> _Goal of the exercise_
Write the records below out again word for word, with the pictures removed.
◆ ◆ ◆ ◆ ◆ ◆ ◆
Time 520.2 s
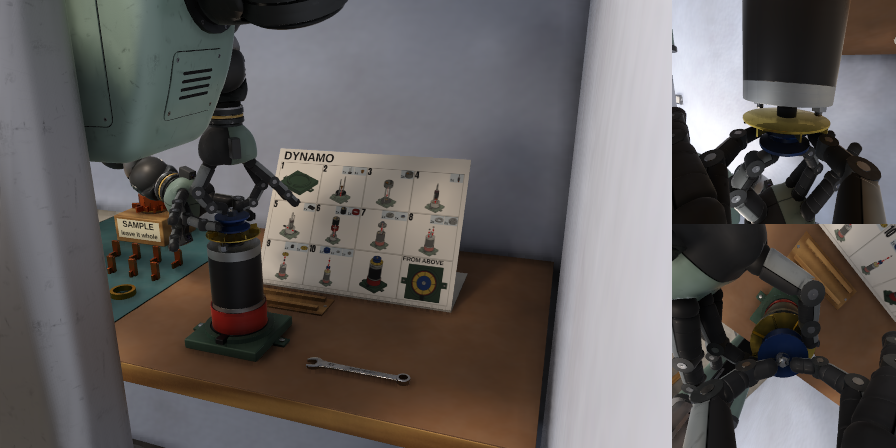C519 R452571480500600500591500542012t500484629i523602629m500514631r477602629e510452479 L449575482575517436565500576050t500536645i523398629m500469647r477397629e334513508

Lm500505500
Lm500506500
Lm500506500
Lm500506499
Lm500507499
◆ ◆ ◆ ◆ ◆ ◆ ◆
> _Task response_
Time 520.2 s
C519 R452571480500600500591500542012t500484629i523602629m500514631r477602629e510452479 L449575482575517436565500576050t500536645i523398629m500469647r477397629e334513508

Lm500505500
Lm500506500
Lm500506500
Lm500506499
Lm500507499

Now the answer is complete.